# Architecture
This document describes the current `gloves` architecture in the repository.
## Components
- `gloves` CLI
- manages the encrypted store
- creates and rotates age identities
- reads, writes, shows, and re-encrypts namespaced secrets
- `gloves-mcp`
- authenticates MCP sessions with a session token
- enforces approval tiers
- exposes redacted MCP tools such as `gloves_get`, `gloves_set`, and `gloves_rotate`
- `@gloves/mcp-client`
- Bun/TypeScript client that speaks to `gloves-mcp`
- launches host-local `gloves-mcp` sessions over stdio by default and consumes the secret side-channel
- `@gloves/openclaw`
- packaged OpenClaw plugin that registers `gloves_*` tools and carries plugin manifest metadata
- performs secret delivery into environment variables or tmpfs instead of returning plaintext in tool output
For operators, `@gloves/openclaw` is the public install target. The only remaining internal JS
package is `@gloves/mcp-client`, which keeps the broker transport separate from the plugin surface.
## Adapter Boundary
`gloves-mcp` is the canonical machine-facing interface for runtime integrations.

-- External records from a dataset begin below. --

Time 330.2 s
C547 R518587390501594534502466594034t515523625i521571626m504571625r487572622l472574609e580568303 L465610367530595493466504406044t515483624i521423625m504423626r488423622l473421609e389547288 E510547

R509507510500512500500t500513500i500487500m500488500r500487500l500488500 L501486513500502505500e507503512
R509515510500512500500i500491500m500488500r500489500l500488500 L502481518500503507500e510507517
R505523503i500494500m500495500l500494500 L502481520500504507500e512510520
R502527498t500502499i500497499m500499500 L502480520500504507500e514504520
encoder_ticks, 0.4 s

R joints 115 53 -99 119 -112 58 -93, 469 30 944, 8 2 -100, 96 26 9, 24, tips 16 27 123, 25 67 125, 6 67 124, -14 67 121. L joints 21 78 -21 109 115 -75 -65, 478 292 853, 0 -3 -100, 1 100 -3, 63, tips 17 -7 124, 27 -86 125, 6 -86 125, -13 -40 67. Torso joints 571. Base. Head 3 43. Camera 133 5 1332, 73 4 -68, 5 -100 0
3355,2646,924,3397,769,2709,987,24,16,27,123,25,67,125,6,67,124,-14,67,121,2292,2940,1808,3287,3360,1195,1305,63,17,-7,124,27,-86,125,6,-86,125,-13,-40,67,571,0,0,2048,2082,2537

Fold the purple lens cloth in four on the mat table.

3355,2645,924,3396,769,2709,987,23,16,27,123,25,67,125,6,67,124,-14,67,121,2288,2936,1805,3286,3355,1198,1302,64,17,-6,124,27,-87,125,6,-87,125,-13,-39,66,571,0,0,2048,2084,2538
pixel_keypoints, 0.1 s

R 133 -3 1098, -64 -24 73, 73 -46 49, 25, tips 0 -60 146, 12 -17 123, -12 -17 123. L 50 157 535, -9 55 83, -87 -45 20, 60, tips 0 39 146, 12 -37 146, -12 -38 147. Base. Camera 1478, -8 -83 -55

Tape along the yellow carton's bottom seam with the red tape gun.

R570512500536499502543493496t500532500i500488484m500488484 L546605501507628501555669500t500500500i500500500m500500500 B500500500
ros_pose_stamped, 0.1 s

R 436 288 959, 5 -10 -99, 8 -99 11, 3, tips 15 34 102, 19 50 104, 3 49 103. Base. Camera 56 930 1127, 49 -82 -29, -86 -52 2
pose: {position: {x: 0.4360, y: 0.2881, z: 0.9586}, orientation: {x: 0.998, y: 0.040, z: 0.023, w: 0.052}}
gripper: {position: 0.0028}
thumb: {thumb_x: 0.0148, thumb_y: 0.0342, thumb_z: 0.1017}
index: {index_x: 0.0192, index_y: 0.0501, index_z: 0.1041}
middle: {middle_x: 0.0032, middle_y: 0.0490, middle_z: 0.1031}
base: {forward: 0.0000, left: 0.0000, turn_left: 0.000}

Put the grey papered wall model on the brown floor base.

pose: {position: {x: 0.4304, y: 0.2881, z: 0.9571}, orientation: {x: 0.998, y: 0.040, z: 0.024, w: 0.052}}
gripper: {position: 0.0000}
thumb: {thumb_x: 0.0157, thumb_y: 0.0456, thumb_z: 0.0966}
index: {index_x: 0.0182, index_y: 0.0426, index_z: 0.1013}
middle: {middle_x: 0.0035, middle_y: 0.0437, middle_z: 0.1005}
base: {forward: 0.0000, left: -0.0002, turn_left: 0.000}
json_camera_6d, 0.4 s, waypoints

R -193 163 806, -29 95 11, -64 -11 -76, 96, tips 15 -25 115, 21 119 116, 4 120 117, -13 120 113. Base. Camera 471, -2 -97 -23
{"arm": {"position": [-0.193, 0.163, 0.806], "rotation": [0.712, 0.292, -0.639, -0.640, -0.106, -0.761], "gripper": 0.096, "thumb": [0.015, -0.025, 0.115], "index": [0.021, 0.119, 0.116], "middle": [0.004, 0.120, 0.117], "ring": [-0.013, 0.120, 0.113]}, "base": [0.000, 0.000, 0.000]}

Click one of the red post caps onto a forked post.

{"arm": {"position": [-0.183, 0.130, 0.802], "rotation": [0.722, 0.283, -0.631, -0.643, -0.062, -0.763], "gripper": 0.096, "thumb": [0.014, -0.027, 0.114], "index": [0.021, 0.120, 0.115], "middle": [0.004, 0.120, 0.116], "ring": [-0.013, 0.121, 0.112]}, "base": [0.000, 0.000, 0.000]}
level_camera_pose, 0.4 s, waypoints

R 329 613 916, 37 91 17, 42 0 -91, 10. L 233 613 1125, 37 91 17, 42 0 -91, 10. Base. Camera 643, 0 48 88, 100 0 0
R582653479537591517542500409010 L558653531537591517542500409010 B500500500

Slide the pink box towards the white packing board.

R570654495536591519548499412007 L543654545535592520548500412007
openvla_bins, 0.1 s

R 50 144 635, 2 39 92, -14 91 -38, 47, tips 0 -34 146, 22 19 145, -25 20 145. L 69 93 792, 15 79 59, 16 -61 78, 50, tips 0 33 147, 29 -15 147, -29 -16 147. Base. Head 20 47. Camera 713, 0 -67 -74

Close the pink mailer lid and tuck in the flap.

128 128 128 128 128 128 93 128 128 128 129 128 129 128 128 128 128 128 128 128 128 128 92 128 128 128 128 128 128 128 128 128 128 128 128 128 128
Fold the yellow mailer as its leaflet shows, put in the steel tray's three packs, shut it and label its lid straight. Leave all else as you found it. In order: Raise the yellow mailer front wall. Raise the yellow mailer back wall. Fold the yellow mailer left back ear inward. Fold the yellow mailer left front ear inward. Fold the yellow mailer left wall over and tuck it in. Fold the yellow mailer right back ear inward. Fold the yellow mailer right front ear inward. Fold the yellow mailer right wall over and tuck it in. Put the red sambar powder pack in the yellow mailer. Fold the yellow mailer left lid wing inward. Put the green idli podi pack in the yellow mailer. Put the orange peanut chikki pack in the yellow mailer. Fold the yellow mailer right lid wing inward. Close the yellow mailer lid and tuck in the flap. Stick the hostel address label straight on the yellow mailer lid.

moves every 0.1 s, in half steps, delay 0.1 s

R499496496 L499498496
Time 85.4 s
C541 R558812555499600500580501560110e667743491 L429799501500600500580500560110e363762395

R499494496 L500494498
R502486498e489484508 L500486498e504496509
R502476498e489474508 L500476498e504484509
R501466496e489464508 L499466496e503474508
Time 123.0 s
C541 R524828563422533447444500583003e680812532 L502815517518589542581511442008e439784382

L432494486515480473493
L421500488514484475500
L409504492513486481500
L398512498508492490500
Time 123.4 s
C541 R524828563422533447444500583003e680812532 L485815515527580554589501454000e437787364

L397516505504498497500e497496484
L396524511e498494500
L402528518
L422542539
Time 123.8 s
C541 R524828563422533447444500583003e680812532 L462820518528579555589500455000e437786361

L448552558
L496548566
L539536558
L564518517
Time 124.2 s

OpenClaw support lives directly in `@gloves/openclaw` over that interface rather than a core
product boundary. OpenClaw operators should install `@gloves/openclaw` on the Gateway host, then
configure the plugin to launch `gloves-mcp` over stdio. The optional unix socket path exists only
as a compatibility transport for legacy deployments.
## Store Layout
The current OpenClaw-oriented store layout is:
```text
<root>/
├── identities/
│ └── <agent>.age
├── store/
│ ├── .gloves.yaml
│ ├── .gloves-meta/
│ ├── agents/
│ └── shared/
└── audit/
```
- `identities/` holds agent age private keys.
- `store/` holds encrypted `.age` files plus namespace `.age-recipients` files.
- `.gloves-meta/` stores redacted metadata used by `show`, `list`, and access bookkeeping.
- `audit/` stores JSONL audit trails.
## Secret Read Flow
Current OpenClaw plugin reads work like this:
1. `@gloves/openclaw` registers plugin tools in the OpenClaw Gateway process.
2. `@gloves/openclaw` receives a `gloves_get` tool call.
3. `@gloves/mcp-client` launches a host-local `gloves-mcp` session over stdio by default.
4. `gloves-mcp` validates the session token and agent id.
5. `gloves-mcp` applies approval policy, returns redacted metadata, and delivers plaintext over the MCP secret side-channel.
6. The plugin injects the plaintext into `api.sandbox.env` or tmpfs.
7. The tool return value sent back to the model stays redacted.
This keeps the brokered tool-response model without requiring sandbox bind mounts for host binaries or unix sockets.
## Transport Choices
- OpenClaw default: plugin tools plus stdio child-process sessions to `gloves-mcp`
- Compatibility transport: optional unix socket mode when another runtime needs a long-lived local broker
- Direct host automation: loopback TCP `gloves daemon`
The transports serve different runtimes. OpenClaw should prefer stdio because it avoids exposing a reusable endpoint into the sandbox.
## Docker Verification
The repository Docker harness exercises the OpenClaw-style stdio flow:
1. the sandbox image includes `gloves` and `gloves-mcp`
2. the plugin starts `gloves-mcp` over stdio inside the container
3. decrypted values are injected into env/tmpfs and kept out of tool result bodies
4. cross-agent access and post-rotation access rules are verified end to end
## Rotation Flow
`gloves rotate --agent <id>` currently:
1. validates the current identity
2. generates a staged replacement identity
3. rewrites recipient references in `.age-recipients` files and `.gloves.yaml`
4. runs `updatekeys` with the old identity so existing ciphertext can still be decrypted
5. archives the old identity
6. promotes the staged identity into place
`gloves-mcp` exposes the same operation as `gloves_rotate` for the authenticated agent.
## Approval Model
The current MCP policy tiers are:
- auto: `gloves_list`, `gloves_show`, `gloves_approve`
- human/approval-gated: `gloves_get`, `gloves_set`, `gloves_rotate`
- deny: `gloves_delete`
When approval is required, the server creates a pending request and blocks until another authenticated MCP session resolves it or the request times out.
## Planned Next Steps
The long-form implementation spec still calls for:
- broader production-style end-to-end coverage for Gateway installs
- additional runtime adapters beyond OpenClaw
Those items are not yet the architecture on disk today, so they are tracked as future work rather than described here as completed behavior.